BioTechniques 31:502-508
(Spet. 2001)
Abstract
The repeatability and sensitivity of a simple, adaptable, semi-quantitative, realtime RT-PCR assay was investigated. The assay can be easily and rapidly applied to quantitate relative levels of any gene product without using standards, provided that amplification conditions are specific for the PCR product of interest. Using the LightCycler™ real-time PCR machine, a serial 10-fold dilution series (spanning four orders of magnitude) of a 379-bp cDNA template was amplified, and the PCR product was detected using SYBR™ GreenI chemistry.
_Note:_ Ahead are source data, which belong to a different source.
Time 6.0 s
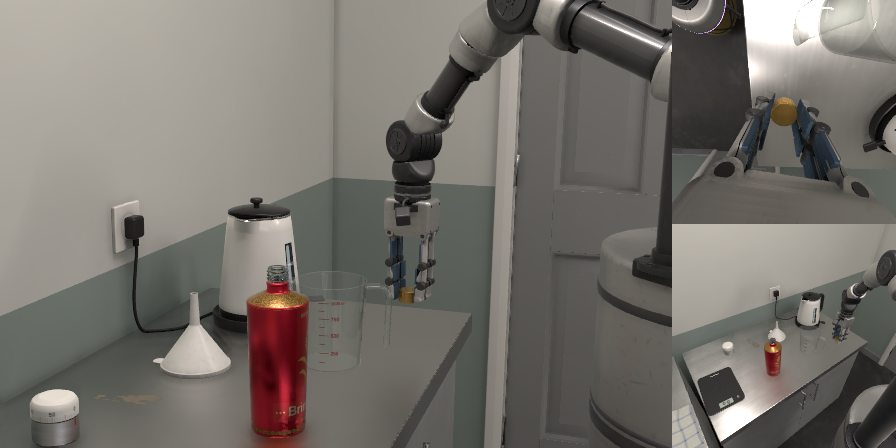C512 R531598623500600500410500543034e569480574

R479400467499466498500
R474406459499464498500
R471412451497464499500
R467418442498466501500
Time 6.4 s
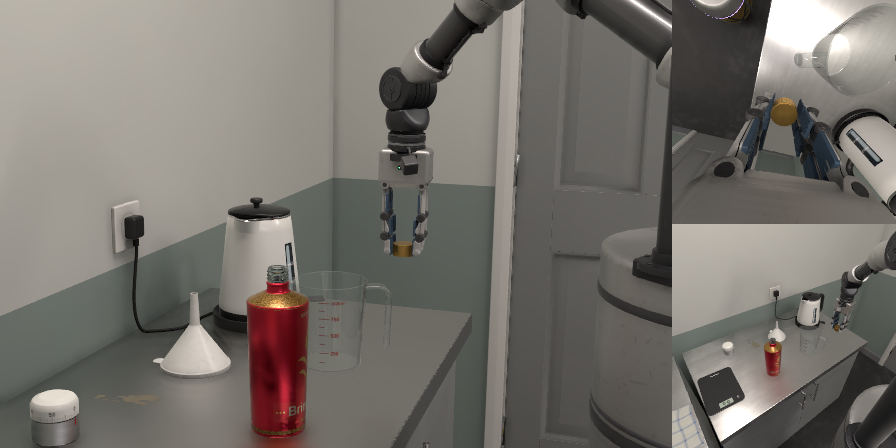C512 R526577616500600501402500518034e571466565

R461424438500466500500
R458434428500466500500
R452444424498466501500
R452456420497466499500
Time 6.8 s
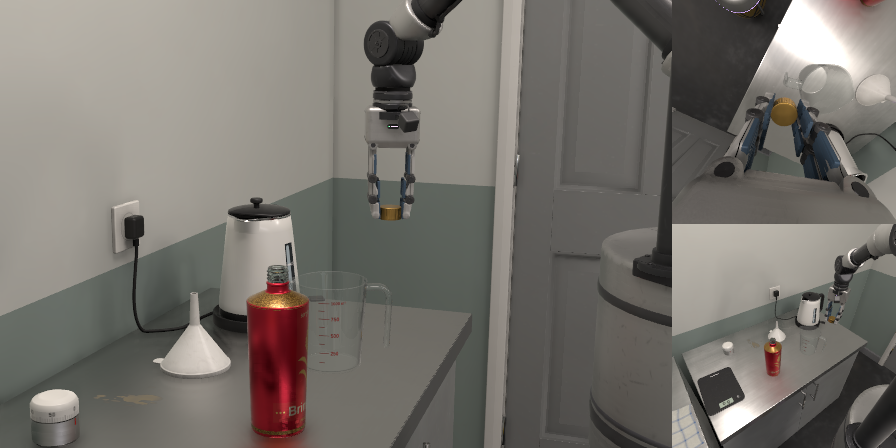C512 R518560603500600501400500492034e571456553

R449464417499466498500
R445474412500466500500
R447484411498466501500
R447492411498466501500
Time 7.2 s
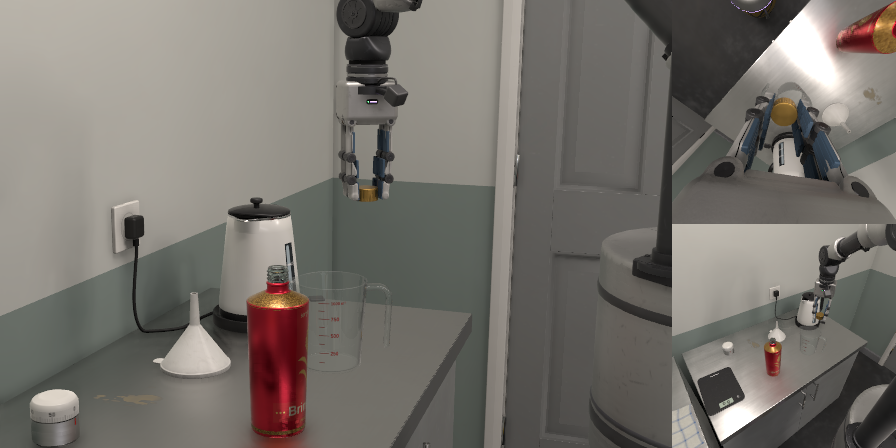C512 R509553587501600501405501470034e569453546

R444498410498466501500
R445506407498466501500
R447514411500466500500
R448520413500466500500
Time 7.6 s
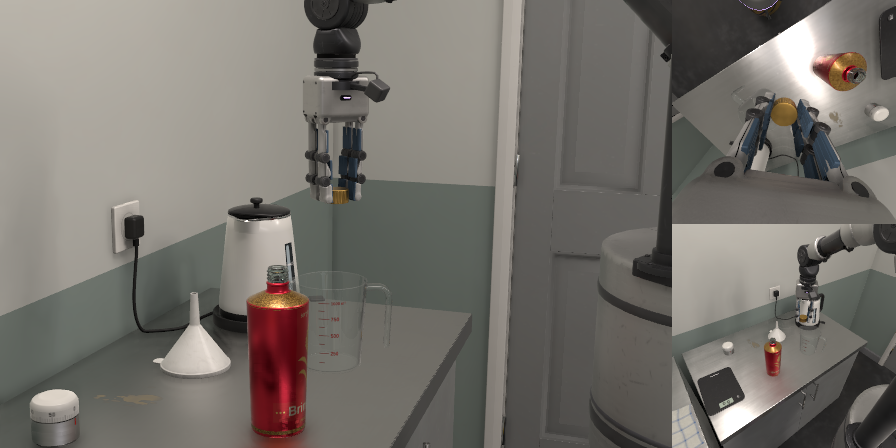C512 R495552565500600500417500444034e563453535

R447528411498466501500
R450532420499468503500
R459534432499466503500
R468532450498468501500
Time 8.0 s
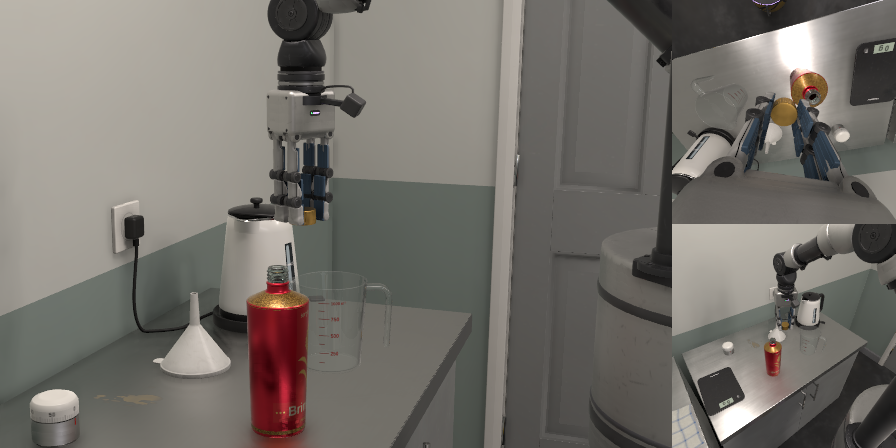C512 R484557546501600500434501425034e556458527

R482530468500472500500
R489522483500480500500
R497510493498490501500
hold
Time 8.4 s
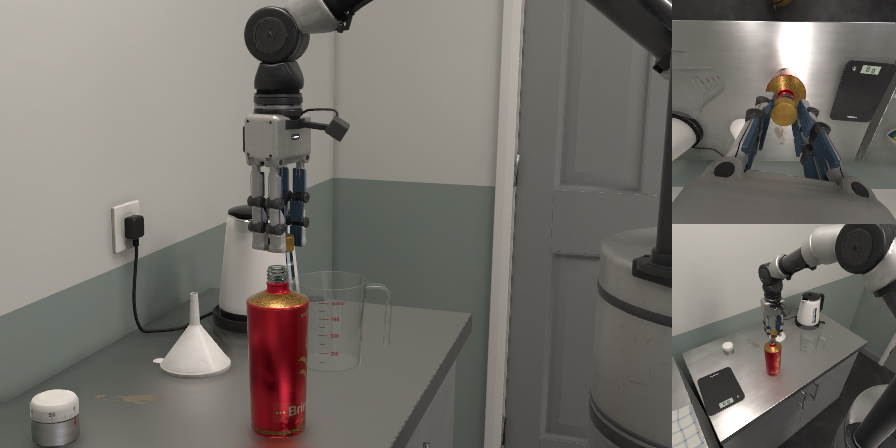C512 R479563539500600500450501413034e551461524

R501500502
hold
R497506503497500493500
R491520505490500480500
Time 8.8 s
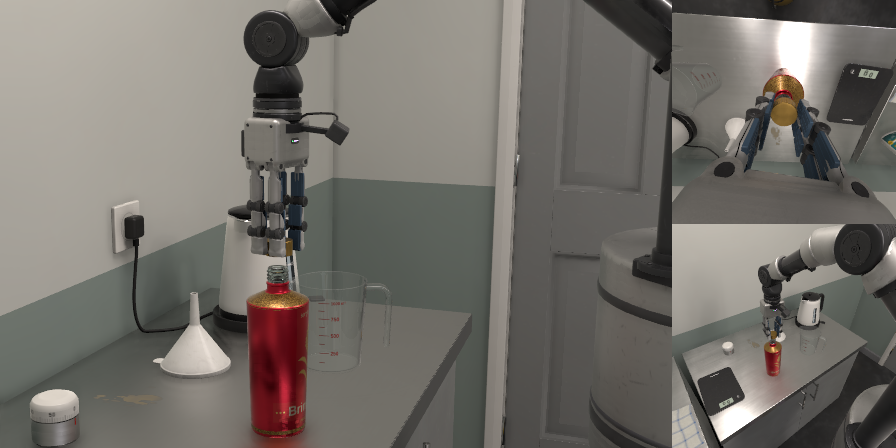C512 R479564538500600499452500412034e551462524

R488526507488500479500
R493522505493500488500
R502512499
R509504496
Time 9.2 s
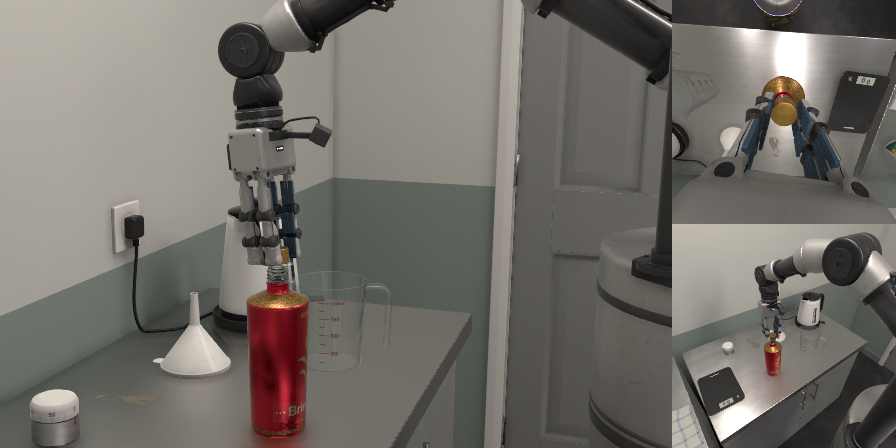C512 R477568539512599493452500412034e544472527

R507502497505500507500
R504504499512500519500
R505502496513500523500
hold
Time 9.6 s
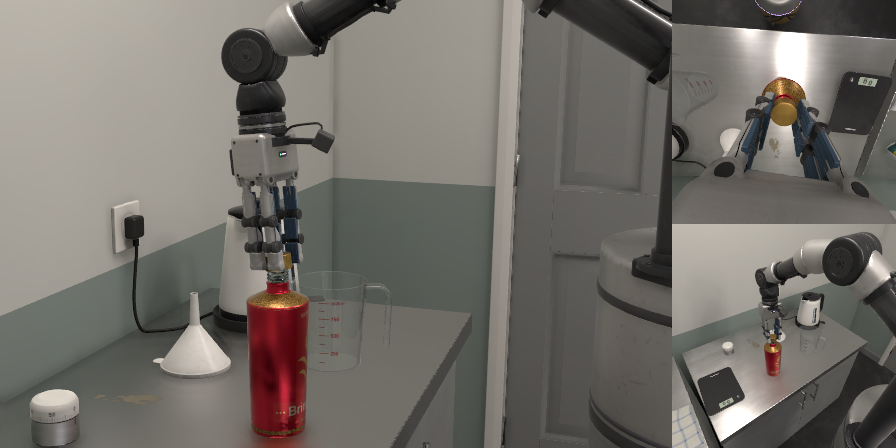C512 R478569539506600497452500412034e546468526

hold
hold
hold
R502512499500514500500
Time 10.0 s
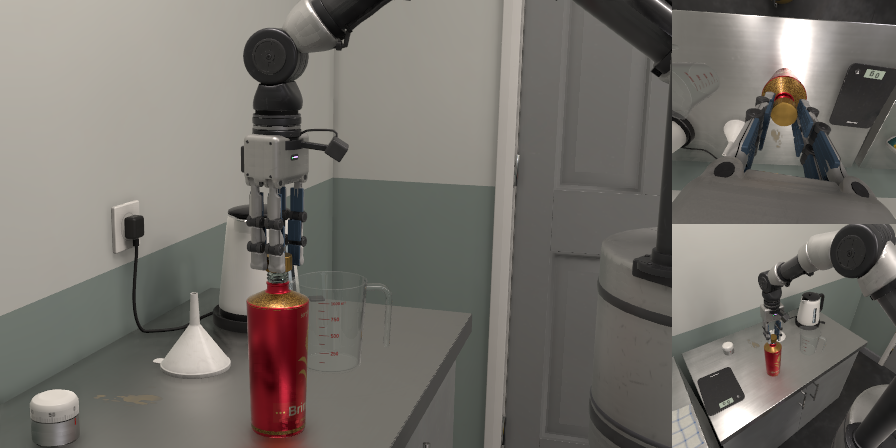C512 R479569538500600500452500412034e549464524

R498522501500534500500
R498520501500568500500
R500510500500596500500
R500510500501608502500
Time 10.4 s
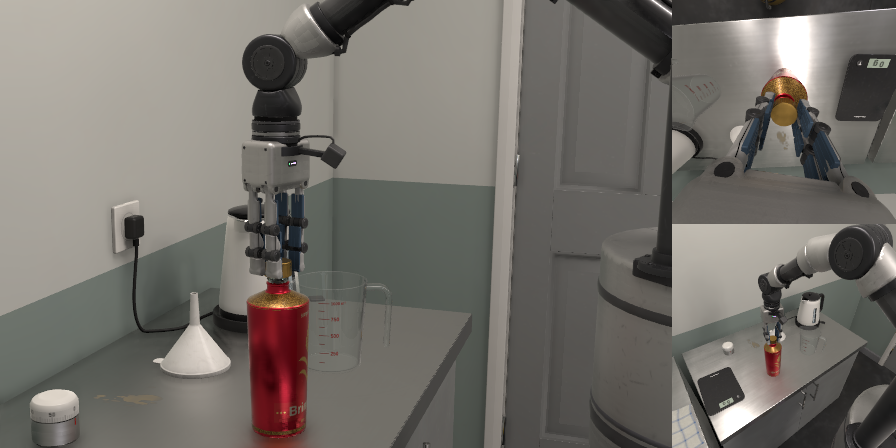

The experiment was repeated on a subsequent day. The experimental design was such that the data lent itself to analysis using an appropriate method for testing repeatability. It was found that, within a single assay, for samples assayed in triplicate, a difference of 23% may be reliably detected. Furthermore,when all of the factors that contribute to variability in the assay are taken into account, such as day-to-day variation in pipetting and amplification efficiency, a 52% difference in target template can be detected using a sample size of 4. The assay was found to be linear over at least four orders of magnitude.